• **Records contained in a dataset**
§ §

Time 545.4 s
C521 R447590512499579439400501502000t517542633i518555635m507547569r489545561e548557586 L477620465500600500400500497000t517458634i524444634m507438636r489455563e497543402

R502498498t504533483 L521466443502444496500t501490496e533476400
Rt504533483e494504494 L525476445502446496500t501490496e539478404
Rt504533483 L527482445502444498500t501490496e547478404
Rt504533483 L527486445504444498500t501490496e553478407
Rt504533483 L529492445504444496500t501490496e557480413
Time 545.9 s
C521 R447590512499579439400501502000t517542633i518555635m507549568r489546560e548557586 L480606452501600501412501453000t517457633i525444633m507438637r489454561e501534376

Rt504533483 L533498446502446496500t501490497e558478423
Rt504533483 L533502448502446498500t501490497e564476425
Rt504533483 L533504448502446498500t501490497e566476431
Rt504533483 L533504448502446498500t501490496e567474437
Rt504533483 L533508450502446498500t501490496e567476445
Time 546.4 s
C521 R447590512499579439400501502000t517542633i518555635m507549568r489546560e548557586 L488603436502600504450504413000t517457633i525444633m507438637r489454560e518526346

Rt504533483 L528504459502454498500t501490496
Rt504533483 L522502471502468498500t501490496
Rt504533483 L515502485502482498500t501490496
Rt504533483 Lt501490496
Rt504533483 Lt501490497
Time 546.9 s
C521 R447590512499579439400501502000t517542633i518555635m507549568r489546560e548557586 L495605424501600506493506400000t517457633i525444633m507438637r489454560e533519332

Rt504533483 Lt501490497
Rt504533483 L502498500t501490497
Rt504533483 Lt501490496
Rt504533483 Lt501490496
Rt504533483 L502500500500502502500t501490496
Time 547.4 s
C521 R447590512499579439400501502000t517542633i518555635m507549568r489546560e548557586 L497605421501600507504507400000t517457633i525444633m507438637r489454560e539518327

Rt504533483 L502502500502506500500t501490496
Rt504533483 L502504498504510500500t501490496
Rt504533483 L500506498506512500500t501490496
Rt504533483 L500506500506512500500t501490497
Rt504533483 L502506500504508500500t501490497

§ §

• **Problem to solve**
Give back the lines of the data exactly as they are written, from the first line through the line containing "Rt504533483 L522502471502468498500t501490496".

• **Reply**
Time 545.4 s
C521 R447590512499579439400501502000t517542633i518555635m507547569r489545561e548557586 L477620465500600500400500497000t517458634i524444634m507438636r489455563e497543402

R502498498t504533483 L521466443502444496500t501490496e533476400
Rt504533483e494504494 L525476445502446496500t501490496e539478404
Rt504533483 L527482445502444498500t501490496e547478404
Rt504533483 L527486445504444498500t501490496e553478407
Rt504533483 L529492445504444496500t501490496e557480413
Time 545.9 s
C521 R447590512499579439400501502000t517542633i518555635m507549568r489546560e548557586 L480606452501600501412501453000t517457633i525444633m507438637r489454561e501534376

Rt504533483 L533498446502446496500t501490497e558478423
Rt504533483 L533502448502446498500t501490497e564476425
Rt504533483 L533504448502446498500t501490497e566476431
Rt504533483 L533504448502446498500t501490496e567474437
Rt504533483 L533508450502446498500t501490496e567476445
Time 546.4 s
C521 R447590512499579439400501502000t517542633i518555635m507549568r489546560e548557586 L488603436502600504450504413000t517457633i525444633m507438637r489454560e518526346

Rt504533483 L528504459502454498500t501490496
Rt504533483 L522502471502468498500t501490496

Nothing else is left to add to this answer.